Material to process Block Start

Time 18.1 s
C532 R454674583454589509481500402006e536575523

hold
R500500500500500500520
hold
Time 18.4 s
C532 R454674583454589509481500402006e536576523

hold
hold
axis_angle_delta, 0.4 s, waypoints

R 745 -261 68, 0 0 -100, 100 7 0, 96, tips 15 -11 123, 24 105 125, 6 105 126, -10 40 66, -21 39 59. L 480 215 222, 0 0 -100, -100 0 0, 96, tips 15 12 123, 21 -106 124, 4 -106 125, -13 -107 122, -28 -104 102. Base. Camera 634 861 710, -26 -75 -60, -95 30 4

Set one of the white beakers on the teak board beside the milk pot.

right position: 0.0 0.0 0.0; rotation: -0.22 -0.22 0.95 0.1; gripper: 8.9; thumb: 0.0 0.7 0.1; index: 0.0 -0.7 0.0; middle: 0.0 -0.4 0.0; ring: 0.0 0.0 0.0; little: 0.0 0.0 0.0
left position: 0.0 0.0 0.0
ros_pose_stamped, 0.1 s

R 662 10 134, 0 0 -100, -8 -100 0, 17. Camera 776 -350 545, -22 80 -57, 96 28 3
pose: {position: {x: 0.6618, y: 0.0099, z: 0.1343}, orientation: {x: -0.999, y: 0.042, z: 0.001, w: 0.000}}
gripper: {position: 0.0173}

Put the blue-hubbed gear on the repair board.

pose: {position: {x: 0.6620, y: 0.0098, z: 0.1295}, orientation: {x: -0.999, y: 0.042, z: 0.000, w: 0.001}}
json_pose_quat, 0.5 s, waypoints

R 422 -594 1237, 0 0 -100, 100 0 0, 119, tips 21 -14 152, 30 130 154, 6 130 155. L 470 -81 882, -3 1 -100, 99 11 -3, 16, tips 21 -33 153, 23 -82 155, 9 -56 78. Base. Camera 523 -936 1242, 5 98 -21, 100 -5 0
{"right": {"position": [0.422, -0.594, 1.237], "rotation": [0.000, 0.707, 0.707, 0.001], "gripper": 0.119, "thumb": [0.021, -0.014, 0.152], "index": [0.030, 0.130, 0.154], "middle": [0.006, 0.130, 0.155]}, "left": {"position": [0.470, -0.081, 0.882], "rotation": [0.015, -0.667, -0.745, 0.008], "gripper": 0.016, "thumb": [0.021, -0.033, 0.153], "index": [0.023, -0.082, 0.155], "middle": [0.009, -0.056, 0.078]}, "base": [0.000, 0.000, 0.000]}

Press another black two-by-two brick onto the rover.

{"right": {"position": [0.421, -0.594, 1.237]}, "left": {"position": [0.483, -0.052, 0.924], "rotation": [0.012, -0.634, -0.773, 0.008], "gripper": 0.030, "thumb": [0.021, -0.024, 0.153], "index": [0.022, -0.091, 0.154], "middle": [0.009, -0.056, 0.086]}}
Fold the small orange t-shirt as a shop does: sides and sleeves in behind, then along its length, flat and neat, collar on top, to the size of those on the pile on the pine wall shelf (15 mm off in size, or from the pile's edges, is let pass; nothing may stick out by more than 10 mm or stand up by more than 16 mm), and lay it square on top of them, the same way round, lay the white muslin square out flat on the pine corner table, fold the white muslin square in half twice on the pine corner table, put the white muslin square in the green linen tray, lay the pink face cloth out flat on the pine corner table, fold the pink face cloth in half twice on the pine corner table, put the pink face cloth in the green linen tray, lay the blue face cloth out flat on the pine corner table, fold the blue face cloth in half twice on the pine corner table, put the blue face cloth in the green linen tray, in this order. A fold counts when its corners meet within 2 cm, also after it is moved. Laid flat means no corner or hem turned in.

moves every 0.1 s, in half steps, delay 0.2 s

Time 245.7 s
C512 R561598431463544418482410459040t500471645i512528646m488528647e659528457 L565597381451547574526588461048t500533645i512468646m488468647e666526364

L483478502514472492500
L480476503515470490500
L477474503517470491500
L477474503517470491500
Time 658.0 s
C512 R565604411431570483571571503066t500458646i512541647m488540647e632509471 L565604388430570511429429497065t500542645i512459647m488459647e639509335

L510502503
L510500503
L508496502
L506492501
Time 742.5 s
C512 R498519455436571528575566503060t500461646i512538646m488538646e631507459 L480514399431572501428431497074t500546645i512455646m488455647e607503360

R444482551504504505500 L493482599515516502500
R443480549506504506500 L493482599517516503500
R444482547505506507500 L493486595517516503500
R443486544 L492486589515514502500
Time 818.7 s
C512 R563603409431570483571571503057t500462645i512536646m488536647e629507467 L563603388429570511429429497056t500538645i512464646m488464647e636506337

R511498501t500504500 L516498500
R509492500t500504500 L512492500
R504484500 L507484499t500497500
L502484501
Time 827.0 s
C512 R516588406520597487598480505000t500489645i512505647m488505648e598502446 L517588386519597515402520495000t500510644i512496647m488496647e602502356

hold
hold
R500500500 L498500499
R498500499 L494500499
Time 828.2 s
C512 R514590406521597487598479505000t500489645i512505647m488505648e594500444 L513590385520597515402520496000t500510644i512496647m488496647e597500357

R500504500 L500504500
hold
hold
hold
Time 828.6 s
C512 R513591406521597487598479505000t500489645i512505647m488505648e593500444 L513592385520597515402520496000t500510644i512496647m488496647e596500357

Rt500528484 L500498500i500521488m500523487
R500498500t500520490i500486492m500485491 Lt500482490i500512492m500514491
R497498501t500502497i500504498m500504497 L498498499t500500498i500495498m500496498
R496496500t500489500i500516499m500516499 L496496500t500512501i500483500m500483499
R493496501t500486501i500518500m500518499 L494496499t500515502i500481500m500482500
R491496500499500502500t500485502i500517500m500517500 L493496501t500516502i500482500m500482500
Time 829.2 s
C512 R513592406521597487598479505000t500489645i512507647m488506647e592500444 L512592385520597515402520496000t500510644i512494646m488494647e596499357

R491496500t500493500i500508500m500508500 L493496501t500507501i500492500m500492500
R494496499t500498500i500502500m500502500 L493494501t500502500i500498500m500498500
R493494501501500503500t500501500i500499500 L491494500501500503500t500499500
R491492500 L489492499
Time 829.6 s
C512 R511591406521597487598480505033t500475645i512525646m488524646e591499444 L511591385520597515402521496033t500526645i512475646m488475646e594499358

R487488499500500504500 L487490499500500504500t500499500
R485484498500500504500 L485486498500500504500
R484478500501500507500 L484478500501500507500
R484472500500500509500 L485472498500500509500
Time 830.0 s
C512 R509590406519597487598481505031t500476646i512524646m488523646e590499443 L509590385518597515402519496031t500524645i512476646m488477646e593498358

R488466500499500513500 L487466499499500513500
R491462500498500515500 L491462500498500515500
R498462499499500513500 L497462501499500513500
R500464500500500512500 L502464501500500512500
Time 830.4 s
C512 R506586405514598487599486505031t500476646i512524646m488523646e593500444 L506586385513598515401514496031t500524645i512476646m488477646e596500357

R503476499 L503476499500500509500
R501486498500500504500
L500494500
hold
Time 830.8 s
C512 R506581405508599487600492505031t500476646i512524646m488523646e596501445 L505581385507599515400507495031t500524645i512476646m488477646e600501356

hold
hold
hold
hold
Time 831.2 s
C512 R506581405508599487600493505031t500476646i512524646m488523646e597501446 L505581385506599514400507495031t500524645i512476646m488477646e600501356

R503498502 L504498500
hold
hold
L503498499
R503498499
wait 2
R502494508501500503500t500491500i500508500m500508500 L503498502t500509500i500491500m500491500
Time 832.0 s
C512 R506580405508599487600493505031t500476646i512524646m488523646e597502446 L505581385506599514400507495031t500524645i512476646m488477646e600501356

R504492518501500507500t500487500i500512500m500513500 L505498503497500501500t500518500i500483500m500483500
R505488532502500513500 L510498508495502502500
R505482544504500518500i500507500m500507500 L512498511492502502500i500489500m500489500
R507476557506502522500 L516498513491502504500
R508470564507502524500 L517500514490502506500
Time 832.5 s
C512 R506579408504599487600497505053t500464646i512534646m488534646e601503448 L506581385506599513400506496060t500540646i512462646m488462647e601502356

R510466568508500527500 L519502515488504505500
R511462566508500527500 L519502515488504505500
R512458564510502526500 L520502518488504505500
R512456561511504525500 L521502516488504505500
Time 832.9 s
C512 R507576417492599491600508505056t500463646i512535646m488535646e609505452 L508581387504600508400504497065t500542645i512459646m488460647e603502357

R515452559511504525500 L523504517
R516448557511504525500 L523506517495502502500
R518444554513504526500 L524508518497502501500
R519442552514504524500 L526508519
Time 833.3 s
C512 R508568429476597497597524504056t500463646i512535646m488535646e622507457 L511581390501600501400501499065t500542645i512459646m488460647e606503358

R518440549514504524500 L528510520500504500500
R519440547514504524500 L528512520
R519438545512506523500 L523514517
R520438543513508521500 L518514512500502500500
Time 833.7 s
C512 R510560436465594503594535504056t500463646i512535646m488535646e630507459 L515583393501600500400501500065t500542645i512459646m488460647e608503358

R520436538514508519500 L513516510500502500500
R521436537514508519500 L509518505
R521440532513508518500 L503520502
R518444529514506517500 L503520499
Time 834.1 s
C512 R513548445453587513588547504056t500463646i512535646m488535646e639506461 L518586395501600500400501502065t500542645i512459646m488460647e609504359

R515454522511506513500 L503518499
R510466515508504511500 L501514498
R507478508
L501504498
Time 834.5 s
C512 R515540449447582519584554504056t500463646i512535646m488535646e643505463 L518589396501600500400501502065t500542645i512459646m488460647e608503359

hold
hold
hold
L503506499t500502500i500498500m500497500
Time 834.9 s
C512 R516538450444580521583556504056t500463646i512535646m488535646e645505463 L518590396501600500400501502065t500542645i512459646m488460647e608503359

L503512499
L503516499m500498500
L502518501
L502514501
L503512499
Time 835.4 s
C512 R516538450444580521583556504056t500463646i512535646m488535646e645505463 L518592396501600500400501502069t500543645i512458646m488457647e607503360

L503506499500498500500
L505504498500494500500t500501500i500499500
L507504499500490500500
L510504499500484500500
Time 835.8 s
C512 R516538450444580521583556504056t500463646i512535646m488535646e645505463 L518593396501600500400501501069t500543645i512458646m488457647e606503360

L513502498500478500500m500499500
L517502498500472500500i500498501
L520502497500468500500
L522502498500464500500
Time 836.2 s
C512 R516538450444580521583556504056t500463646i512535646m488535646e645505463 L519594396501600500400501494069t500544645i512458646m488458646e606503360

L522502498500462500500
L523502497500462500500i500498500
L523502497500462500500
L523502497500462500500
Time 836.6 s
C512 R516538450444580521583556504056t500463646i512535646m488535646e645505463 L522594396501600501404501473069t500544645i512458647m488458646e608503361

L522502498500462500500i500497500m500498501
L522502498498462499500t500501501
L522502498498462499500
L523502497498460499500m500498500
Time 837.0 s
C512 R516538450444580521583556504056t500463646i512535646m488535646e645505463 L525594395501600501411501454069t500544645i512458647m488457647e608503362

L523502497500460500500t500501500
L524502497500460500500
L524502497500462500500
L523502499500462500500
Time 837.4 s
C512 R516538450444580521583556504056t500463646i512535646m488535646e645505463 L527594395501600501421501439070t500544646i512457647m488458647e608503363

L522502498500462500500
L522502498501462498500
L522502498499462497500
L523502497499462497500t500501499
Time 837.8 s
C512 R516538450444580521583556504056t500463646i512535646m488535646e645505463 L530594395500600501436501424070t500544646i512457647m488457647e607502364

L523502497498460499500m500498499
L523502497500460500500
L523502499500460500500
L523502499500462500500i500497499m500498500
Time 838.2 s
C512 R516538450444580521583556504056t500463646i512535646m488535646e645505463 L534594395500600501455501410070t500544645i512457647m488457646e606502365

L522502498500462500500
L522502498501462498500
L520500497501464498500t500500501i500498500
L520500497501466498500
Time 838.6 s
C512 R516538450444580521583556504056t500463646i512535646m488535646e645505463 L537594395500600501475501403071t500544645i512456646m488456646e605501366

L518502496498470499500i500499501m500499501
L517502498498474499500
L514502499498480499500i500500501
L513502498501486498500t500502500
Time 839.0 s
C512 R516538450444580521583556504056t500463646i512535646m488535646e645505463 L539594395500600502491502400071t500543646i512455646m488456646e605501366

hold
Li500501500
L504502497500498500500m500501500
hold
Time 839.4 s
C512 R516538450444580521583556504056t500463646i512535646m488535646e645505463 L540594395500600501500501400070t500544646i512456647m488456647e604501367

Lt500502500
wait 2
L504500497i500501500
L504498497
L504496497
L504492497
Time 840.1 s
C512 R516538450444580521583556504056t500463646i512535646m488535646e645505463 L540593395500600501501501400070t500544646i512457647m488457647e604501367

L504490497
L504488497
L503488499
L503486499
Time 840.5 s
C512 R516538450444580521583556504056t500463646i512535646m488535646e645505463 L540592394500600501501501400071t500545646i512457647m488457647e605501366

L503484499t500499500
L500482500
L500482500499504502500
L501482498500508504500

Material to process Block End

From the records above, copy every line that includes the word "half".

Fold the small orange t-shirt as a shop does: sides and sleeves in behind, then along its length, flat and neat, collar on top, to the size of those on the pile on the pine wall shelf (15 mm off in size, or from the pile's edges, is let pass; nothing may stick out by more than 10 mm or stand up by more than 16 mm), and lay it square on top of them, the same way round, lay the white muslin square out flat on the pine corner table, fold the white muslin square in half twice on the pine corner table, put the white muslin square in the green linen tray, lay the pink face cloth out flat on the pine corner table, fold the pink face cloth in half twice on the pine corner table, put the pink face cloth in the green linen tray, lay the blue face cloth out flat on the pine corner table, fold the blue face cloth in half twice on the pine corner table, put the blue face cloth in the green linen tray, in this order. A fold counts when its corners meet within 2 cm, also after it is moved. Laid flat means no corner or hem turned in.
moves every 0.1 s, in half steps, delay 0.2 s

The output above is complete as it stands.